1. **`attribute_sweep_multi_seed_run.py`**  
   * Reads a **base** `config.json` and an `attributes_to_vary.json`.  
   * Generates one folder per parameter combination under
     `experiments/<exp_name>/<param_1-foo_param_2-bar_…>/`.
   * Optionally sets derived fields like `finetune_config.steering_vector_path`.
   * Calls **`multi_seed_run.py`** for each of those folders.

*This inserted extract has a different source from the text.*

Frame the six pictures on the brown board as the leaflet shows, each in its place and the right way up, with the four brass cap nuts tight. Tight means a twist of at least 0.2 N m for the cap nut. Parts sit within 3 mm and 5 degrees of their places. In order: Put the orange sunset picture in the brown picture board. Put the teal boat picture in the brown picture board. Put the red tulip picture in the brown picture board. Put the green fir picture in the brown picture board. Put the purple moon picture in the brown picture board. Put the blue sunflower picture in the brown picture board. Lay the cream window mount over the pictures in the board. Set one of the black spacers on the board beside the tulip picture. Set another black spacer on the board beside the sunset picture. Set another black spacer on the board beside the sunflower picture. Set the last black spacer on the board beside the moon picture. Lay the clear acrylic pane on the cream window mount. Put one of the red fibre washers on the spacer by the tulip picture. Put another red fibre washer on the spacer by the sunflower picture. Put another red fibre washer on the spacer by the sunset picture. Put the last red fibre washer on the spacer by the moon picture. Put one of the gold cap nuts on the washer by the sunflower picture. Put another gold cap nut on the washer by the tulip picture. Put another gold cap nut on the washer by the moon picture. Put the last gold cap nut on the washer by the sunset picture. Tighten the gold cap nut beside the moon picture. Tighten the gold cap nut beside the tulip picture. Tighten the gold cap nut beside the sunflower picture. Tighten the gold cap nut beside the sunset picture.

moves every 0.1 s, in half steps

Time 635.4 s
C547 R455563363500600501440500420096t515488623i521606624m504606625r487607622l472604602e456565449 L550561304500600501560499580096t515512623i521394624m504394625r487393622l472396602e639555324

2. **`multi_seed_run.py`**  
   * Re-writes each parameter directory into `seed_<N>` sub-folders with
     the chosen seeds.
   * Launches *your experiment script* (passed via `--script_path`) once
     per seed.

3. **Your experiment script** (often inside `projects/unsloth_em/` or
   similar) typically:
   * `import experiment_utils as eu`
   * Loads the `config.json`.
   * Instantiates the correct trainer via:
     ```python
     trainer_cls = eu.get_trainer(cfg["proxy_strategy"])
     trainer     = trainer_cls(training_cfg, datasets, ...)
     trainer.train()
     ```
   * The call to `eu.get_trainer` is the only place that couples the
     high-level code to this *trainers* package.

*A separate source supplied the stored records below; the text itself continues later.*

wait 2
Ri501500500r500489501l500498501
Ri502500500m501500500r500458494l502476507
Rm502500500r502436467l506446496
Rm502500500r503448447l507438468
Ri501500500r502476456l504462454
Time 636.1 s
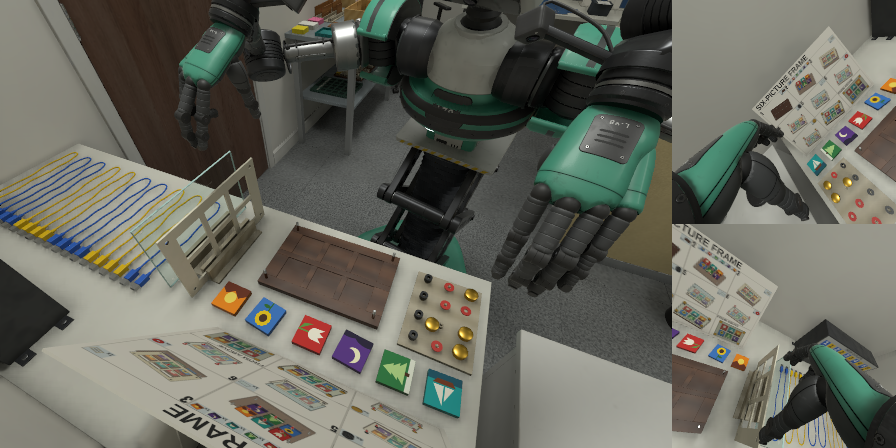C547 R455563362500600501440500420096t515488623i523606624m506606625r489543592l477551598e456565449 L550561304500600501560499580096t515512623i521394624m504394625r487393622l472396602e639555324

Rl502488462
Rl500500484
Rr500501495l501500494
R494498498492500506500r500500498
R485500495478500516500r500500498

4. **Trainer internals**  
   Each subclass implements its own `_compute_loss`, scheduler handling,
   checkpoint logic, etc., but always calls helper utilities from
   `experiment_utils` (logging, result saving, collators).

## 3. Typical workflow

```bash
# 1. Prepare an experiment folder with base config.json + attributes_to_vary.json
experiments/my_cool_exp/config.json
experiments/my_cool_exp/attributes_to_vary.json

# 2. Run a sweep over parameters and seeds
python projects/attribute_sweep_multi_seed_run.py my_cool_exp \
       --seeds 1 5 42 \
       --script_path projects/unsloth_em/chat_model_full.py \
       --plotting_path projects/unsloth_em/plots/plot_metrics.py
```

The command above will:

* instantiate every combination under `experiments/my_cool_exp/*`;
* create `seed_<N>` clones;
* train each model by invoking the correct trainer class;
* write results under `experiments/<…>/results/<timestamp>/results.json`.

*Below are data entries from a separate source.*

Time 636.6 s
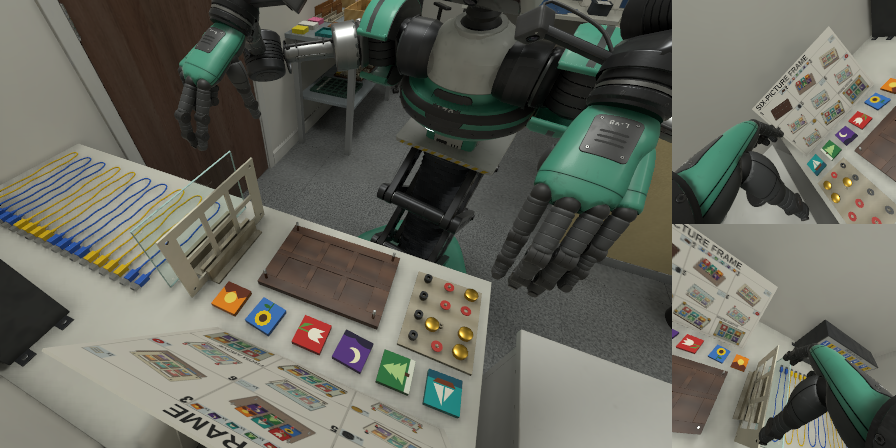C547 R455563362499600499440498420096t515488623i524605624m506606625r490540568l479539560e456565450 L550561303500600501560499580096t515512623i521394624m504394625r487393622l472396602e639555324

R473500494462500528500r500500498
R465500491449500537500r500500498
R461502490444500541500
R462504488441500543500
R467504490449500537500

## 4. Adding a new trainer

1. **Create the class**

   ```python
   # projects/trainers/my_new_trainer.py
   from .base_trainer import BaseTrainer

   class MyNewTrainer(BaseTrainer):
       proxy_strategy_name = "my_new_strategy"

       def _compute_loss(self, batch):
           # implement your custom loss
           return loss
   ```

2. **Register it** in `projects/experiment_utils.py`:

   ```python
   elif proxy_strategy == "my_new_strategy":
       from trainers.my_new_trainer import MyNewTrainer
       trainer = MyNewTrainer
   ```

3. **Use it** by setting in any `config.json`:

   ```json
   {
     "proxy_strategy": "my_new_strategy",
     "finetune_config": { … }
   }
   ```

4. (Optional) create an entry in this README table.

## 5. Config cheat-sheet

Key paths that the trainers expect (abridged):

* `proxy_strategy` — maps to the trainer class.
* `finetune_config` — everything under `FinetuneConfig` dataclass
  (see `experiment_utils.py`).
  * `model`, `epochs`, `learning_rate`, …  
  * Adapter / LoRA settings (`is_peft`, `r`, `lora_alpha`, …)
  * Strategy-specific knobs (`lambda_dpo`, `lambda_proxy`, `steering_alpha`, …)

## 6. Troubleshooting

* **“ValueError: Invalid proxy strategy”**  
  – Double-check that your `proxy_strategy` string matches exactly a
  case handled in `experiment_utils.get_trainer`.
* **Model not saving**  
  – Ensure `finetune_config.finetuned_model_id` is unique.  
    The sweep utility appends a parameter hash for you, but if you craft
    configs manually you need to avoid clashes.
* **CUDA OOM**  
  – Lower `per_device_train_batch_size`, enable `load_in_4bit`, or set
  `use_gradient_checkpointing=true`.